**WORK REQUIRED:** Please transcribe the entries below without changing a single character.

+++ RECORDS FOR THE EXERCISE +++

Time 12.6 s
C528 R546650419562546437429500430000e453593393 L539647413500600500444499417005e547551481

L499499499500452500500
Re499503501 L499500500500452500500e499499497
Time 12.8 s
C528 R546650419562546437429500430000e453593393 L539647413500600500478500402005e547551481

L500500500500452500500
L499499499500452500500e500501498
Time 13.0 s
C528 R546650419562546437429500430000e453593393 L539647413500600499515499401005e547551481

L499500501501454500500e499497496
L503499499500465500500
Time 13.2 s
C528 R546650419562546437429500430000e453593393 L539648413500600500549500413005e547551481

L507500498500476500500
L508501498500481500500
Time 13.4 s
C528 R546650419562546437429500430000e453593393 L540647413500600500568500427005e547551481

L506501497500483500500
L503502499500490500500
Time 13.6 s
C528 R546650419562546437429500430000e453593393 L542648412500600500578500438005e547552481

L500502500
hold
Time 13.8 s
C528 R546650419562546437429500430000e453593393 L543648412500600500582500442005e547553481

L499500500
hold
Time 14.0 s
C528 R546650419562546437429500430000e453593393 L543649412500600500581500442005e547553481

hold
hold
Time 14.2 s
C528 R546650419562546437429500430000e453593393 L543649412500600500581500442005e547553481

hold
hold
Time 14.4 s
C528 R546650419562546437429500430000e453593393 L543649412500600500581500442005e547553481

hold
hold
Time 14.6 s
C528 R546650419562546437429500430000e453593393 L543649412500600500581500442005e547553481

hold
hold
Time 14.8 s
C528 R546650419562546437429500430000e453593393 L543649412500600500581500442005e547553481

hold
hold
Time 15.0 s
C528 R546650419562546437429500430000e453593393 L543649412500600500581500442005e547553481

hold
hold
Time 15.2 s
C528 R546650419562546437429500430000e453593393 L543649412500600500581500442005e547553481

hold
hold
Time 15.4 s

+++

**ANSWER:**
Time 12.6 s
C528 R546650419562546437429500430000e453593393 L539647413500600500444499417005e547551481

L499499499500452500500
Re499503501 L499500500500452500500e499499497
Time 12.8 s
C528 R546650419562546437429500430000e453593393 L539647413500600500478500402005e547551481

L500500500500452500500
L499499499500452500500e500501498
Time 13.0 s
C528 R546650419562546437429500430000e453593393 L539647413500600499515499401005e547551481

L499500501501454500500e499497496
L503499499500465500500
Time 13.2 s
C528 R546650419562546437429500430000e453593393 L539648413500600500549500413005e547551481

L507500498500476500500
L508501498500481500500
Time 13.4 s
C528 R546650419562546437429500430000e453593393 L540647413500600500568500427005e547551481

L506501497500483500500
L503502499500490500500
Time 13.6 s
C528 R546650419562546437429500430000e453593393 L542648412500600500578500438005e547552481

L500502500
hold
Time 13.8 s
C528 R546650419562546437429500430000e453593393 L543648412500600500582500442005e547553481

L499500500
hold
Time 14.0 s
C528 R546650419562546437429500430000e453593393 L543649412500600500581500442005e547553481

hold
hold
Time 14.2 s
C528 R546650419562546437429500430000e453593393 L543649412500600500581500442005e547553481

hold
hold
Time 14.4 s
C528 R546650419562546437429500430000e453593393 L543649412500600500581500442005e547553481

hold
hold
Time 14.6 s
C528 R546650419562546437429500430000e453593393 L543649412500600500581500442005e547553481

hold
hold
Time 14.8 s
C528 R546650419562546437429500430000e453593393 L543649412500600500581500442005e547553481

hold
hold
Time 15.0 s
C528 R546650419562546437429500430000e453593393 L543649412500600500581500442005e547553481

hold
hold
Time 15.2 s
C528 R546650419562546437429500430000e453593393 L543649412500600500581500442005e547553481

hold
hold
Time 15.4 s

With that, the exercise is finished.